The winners of each category were:

  • Instrumental music: “Hungarian Rhapsody,” a classical show piece performed by Brandon Faunce (cello), a first-year software engineering major from Fairfield, Conn.; and Andrew Bowman (piano), a second-year computer science major from Boise, Idaho.
  • Dance: “Beggin’,” tap danced by Riley Kranick, a third-year biomedical engineering major from Schenectady, N.Y.
  • Variety: “Arcade,” lyrical dance and Cyr wheel, performed by Rachel Horrigan, a fourth-year motion picture science major from Needham, Mass.
  • Vocal, a cappella or with guitar: “Flex,” a rap track performed by Steven Simmons, a second-year international business major from Rochester.
  • Vocal with a band: “Schematic of a Wrench,” a song written and performed by Ear Piercings, with Will O’Brien (guitar), a fourth-year game design and development major from Kansas City, Kansas; Cas Savage (drums), a first-year applied mathematics major from New York City; Jackson Majewski (guitar), a second-year game design and development major from Pittsburgh; Ian McFarlane (bass), a second-year game design and development major from Houston; and Brian Phung, (keyboard) a third-year diagnostic medical sonography major from Hilton, N.Y.

One of the judges, Erica Haskell, inaugural director of RIT’s School of Performing Arts, said the judges were awed by the “stellar talent” they witnessed.

“The level of commitment of our students and the amount of practice they put in to it was impressive,” she said. “And so was the diversity, from Indian Carnatic music, step dancing, a classical cello and piano piece, heartland rock, rap, experimental jazz, modern and Latin American dance, and video game music, among others.”

More students involved in performing arts are currently enrolled at RIT than ever before.
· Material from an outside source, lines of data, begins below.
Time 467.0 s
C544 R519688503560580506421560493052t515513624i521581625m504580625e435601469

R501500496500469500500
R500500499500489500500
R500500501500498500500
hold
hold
This year’s class includes a record 482 new students who received Performing Arts Scholarships. That brings the total number of students who received the scholarships to 1,357 in the four years they have been awarded.

President Munson has pushed to recruit more students involved in the performing arts because they tend to be more creative, innovative, and complex thinkers, traits that are desirable with prospective employers. Munson wants RIT to be the leading school in the country for performing arts for non-majors.